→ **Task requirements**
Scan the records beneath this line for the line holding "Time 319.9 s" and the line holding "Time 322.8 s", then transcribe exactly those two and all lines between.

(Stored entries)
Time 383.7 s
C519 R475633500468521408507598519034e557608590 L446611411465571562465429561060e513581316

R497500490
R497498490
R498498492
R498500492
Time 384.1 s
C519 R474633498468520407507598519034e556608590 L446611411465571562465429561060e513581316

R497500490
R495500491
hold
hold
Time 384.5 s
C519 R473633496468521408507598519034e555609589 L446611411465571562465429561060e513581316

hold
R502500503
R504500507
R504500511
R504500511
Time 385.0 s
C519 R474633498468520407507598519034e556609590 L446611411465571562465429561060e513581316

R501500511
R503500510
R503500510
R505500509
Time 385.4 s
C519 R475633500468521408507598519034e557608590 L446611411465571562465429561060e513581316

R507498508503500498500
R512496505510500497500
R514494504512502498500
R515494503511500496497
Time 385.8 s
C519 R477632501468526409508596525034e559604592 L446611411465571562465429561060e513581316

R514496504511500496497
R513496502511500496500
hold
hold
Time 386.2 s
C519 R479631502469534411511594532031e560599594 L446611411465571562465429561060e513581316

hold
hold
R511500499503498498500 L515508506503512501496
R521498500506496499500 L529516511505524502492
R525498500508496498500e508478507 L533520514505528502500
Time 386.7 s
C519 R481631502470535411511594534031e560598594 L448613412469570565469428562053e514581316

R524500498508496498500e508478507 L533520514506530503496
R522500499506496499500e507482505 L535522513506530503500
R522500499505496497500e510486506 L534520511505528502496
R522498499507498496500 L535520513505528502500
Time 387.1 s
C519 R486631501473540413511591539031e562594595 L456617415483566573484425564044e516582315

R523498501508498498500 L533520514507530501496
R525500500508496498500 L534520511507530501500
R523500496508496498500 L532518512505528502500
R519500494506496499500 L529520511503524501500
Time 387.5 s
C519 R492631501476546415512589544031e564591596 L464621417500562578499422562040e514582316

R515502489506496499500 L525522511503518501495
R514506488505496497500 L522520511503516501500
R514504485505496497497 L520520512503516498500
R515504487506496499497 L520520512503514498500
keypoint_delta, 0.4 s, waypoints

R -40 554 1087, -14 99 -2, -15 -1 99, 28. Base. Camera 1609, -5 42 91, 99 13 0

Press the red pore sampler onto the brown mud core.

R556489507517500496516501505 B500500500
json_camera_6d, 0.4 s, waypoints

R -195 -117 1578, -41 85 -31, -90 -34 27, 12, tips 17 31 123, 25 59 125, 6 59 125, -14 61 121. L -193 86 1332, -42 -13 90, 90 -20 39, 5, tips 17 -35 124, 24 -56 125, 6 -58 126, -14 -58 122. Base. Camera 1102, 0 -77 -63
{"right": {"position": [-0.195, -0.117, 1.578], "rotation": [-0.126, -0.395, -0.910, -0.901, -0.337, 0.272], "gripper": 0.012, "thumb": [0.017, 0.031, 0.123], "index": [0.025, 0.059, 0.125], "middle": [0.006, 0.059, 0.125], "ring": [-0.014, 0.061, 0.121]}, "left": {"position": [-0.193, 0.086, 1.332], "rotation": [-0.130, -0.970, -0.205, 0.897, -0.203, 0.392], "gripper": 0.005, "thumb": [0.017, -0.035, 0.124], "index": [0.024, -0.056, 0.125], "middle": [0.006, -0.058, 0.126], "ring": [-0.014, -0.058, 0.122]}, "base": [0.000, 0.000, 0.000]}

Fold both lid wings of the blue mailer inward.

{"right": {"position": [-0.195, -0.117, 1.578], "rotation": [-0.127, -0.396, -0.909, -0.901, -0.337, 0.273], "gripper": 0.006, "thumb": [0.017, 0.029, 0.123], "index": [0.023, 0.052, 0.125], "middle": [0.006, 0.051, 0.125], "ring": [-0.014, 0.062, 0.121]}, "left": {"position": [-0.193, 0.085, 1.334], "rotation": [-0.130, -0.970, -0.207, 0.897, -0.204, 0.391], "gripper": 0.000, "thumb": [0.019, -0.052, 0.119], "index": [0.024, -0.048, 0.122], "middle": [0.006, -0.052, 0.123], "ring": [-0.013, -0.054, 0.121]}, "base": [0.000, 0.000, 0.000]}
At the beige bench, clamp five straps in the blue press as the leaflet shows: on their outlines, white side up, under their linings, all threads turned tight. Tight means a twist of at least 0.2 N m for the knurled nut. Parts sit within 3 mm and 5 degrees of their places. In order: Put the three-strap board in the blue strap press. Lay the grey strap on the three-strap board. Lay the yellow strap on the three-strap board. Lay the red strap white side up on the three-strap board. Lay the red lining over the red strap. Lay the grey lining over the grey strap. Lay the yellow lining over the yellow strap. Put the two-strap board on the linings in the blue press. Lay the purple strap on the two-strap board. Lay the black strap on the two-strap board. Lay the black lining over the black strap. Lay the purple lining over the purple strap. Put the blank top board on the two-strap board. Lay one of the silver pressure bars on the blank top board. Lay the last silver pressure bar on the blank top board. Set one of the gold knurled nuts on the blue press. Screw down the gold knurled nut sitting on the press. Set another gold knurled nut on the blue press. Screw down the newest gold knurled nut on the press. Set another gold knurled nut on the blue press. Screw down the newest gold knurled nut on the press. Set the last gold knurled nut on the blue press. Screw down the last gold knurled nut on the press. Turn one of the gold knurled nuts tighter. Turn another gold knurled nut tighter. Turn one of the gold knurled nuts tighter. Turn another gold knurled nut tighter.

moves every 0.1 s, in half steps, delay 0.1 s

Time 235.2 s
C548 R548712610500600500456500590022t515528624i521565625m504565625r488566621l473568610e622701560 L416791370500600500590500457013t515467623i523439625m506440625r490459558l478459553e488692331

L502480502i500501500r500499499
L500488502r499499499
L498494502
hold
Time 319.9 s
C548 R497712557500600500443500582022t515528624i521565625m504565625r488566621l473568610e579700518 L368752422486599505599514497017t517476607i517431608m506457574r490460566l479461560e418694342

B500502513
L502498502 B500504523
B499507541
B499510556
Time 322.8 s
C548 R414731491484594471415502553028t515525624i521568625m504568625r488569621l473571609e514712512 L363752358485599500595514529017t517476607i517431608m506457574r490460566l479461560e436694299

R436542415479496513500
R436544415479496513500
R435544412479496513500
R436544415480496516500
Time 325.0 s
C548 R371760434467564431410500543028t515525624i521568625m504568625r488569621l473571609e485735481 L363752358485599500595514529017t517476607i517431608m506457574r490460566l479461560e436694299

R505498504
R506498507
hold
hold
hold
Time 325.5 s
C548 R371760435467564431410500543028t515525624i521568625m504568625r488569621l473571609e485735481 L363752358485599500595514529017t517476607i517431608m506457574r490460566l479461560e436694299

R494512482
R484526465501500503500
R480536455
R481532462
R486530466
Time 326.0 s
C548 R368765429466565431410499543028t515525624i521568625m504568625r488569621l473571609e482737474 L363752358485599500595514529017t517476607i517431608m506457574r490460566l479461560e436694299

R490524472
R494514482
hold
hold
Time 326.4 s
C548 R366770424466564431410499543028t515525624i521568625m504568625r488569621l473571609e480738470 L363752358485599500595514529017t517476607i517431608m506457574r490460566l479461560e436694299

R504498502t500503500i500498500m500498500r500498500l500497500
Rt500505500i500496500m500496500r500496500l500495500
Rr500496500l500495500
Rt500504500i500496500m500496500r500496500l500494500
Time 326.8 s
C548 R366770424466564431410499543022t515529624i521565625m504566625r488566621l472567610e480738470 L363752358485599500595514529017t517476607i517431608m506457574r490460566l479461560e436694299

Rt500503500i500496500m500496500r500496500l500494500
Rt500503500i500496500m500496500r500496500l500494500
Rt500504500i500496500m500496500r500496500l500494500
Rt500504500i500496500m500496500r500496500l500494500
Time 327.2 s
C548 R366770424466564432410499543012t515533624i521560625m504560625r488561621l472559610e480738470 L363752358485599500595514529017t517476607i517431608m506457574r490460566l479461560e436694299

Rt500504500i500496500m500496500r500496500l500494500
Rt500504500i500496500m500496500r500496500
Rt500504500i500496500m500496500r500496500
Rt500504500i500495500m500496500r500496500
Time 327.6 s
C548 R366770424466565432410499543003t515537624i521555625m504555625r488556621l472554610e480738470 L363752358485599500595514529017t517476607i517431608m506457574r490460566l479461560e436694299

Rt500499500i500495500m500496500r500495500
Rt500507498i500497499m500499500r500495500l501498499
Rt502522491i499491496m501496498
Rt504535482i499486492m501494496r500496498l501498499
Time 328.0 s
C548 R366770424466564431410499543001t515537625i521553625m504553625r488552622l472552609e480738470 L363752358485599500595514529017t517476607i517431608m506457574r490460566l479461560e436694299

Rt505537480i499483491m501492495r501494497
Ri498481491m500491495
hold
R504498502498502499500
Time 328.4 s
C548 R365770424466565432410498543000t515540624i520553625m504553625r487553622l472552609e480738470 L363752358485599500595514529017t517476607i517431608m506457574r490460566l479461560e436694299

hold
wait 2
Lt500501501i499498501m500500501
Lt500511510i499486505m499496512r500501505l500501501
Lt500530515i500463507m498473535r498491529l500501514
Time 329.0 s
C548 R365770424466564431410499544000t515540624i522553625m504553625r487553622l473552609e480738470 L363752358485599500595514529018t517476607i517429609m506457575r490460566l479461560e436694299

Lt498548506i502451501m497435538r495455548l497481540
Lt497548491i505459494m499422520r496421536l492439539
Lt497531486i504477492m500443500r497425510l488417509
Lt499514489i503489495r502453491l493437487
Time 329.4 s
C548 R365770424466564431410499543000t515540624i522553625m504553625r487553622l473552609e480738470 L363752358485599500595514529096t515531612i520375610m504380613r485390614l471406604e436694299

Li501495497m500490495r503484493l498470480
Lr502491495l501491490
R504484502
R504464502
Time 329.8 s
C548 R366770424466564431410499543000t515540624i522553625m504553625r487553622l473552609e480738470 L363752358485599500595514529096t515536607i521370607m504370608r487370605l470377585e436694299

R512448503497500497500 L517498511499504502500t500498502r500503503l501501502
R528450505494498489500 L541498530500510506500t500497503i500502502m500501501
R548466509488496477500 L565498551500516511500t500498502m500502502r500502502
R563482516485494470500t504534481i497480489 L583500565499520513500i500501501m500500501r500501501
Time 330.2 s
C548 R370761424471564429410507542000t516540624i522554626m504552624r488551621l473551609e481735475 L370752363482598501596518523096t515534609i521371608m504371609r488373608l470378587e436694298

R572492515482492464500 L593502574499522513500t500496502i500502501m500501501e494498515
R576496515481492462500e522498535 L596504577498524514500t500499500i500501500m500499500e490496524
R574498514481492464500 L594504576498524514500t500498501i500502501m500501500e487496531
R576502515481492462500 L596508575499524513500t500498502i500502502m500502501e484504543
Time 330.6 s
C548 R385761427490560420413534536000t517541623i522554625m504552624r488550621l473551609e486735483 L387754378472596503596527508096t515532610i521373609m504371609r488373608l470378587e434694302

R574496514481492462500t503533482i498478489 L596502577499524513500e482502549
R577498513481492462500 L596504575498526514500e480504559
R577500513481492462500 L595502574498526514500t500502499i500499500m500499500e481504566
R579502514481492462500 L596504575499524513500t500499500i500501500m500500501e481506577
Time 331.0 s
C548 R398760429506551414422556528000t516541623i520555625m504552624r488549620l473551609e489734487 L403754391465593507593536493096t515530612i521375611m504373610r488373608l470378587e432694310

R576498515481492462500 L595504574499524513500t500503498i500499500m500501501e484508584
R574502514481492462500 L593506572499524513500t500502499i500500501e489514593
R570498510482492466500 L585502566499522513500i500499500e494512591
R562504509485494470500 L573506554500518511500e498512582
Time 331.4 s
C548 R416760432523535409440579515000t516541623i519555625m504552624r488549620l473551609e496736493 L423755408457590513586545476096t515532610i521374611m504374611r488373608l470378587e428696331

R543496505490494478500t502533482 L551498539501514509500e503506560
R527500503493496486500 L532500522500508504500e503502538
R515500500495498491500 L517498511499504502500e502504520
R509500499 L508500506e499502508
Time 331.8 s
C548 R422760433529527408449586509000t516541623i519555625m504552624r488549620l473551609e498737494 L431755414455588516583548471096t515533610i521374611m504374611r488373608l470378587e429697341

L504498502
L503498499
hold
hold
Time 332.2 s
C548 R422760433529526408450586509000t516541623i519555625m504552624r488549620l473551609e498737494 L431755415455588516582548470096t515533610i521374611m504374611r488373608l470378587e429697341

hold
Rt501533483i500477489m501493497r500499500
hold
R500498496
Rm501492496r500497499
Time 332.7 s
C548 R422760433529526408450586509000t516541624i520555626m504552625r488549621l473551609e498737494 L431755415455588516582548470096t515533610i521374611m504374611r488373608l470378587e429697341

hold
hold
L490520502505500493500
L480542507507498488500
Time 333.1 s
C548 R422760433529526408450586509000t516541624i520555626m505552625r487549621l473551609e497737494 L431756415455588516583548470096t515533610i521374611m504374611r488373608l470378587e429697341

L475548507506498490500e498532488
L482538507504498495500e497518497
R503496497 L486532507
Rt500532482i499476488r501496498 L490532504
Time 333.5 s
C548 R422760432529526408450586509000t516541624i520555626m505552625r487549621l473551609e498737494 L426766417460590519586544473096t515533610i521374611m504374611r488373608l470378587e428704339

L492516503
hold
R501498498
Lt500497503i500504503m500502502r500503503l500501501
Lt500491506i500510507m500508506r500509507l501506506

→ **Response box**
Time 319.9 s
C548 R497712557500600500443500582022t515528624i521565625m504565625r488566621l473568610e579700518 L368752422486599505599514497017t517476607i517431608m506457574r490460566l479461560e418694342

B500502513
L502498502 B500504523
B499507541
B499510556
Time 322.8 s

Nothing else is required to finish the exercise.